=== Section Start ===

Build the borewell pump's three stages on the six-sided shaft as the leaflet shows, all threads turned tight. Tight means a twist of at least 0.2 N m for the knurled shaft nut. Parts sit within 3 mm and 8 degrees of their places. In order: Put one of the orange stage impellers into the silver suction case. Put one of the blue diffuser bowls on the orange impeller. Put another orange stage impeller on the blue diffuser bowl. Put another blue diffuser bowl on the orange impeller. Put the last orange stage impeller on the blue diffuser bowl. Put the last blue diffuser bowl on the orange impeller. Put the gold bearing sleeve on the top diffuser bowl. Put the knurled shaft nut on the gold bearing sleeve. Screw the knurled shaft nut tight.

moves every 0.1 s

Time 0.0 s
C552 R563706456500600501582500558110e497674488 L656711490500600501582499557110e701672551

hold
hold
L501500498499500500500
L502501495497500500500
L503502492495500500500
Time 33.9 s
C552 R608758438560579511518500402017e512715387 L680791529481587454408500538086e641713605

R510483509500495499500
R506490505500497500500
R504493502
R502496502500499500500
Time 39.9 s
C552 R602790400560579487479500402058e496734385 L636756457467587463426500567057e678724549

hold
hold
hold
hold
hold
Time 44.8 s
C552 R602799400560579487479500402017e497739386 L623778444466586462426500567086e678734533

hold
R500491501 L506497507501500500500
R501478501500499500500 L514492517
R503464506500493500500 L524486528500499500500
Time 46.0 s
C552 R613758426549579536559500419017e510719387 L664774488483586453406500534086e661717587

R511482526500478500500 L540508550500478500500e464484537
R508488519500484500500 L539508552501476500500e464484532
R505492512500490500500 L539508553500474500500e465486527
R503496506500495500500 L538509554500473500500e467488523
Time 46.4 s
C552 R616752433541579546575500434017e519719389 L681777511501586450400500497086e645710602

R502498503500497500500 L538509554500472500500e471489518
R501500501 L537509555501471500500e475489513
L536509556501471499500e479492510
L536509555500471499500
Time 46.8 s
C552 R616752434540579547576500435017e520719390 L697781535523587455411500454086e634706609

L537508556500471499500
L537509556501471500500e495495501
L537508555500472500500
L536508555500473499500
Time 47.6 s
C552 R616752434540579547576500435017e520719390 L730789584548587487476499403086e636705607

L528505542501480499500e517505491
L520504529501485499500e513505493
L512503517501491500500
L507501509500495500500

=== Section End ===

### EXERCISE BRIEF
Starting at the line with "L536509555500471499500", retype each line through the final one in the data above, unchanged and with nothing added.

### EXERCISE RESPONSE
L536509555500471499500
Time 46.8 s
C552 R616752434540579547576500435017e520719390 L697781535523587455411500454086e634706609

L537508556500471499500
L537509556501471500500e495495501
L537508555500472500500
L536508555500473499500
Time 47.6 s
C552 R616752434540579547576500435017e520719390 L730789584548587487476499403086e636705607

L528505542501480499500e517505491
L520504529501485499500e513505493
L512503517501491500500
L507501509500495500500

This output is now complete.